# Slope Fields and Determing Behavior of Any Solution

• Bashyboy
In summary, the differential equation y' = y^2 has a solution curve that depends on the initial value of y at t = 0. If the solution curve passes through a point with y > 0, then as t approaches infinity, y will also approach infinity. However, if the solution curve passes through a point with y < 0, then as t approaches infinity, y will approach 0. It is also possible for the solution curve to pass through the point (0,0), in which case y will remain at 0 as t approaches infinity.

## Homework Statement

The differential equation is y' = y^2
Draw a direction field for the given differential equation.
Based on the direction field, determine the behavior of y as t →∞. If this behavior depends
on the initial value of y at t =0, describe this dependency.
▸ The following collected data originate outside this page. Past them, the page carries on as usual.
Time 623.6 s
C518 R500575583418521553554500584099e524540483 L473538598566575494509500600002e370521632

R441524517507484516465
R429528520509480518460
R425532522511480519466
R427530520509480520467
## The Attempt at a Solution

Okay, so I plotted the slope field by evaluating the derivative at several different y-values. This is what I observed:

The solution curve certainly depends on the initial y-value when t=0. If particular solution y(t) to the DE has a solution of the form (t=0, y>0) (passes through a point), then as t----> infinity,
y(t)----> infinity. On the other hand, if some particular solution y(t) passes through a point of the form (t=0, y<0), then as t--->infinity, y(t)----> 0

Are these correct observations; and have I used terminology and notation correctly?

Also, when considering solutions that pass through the negative portion of the y-axis, will some approach y=0 more quickly than others?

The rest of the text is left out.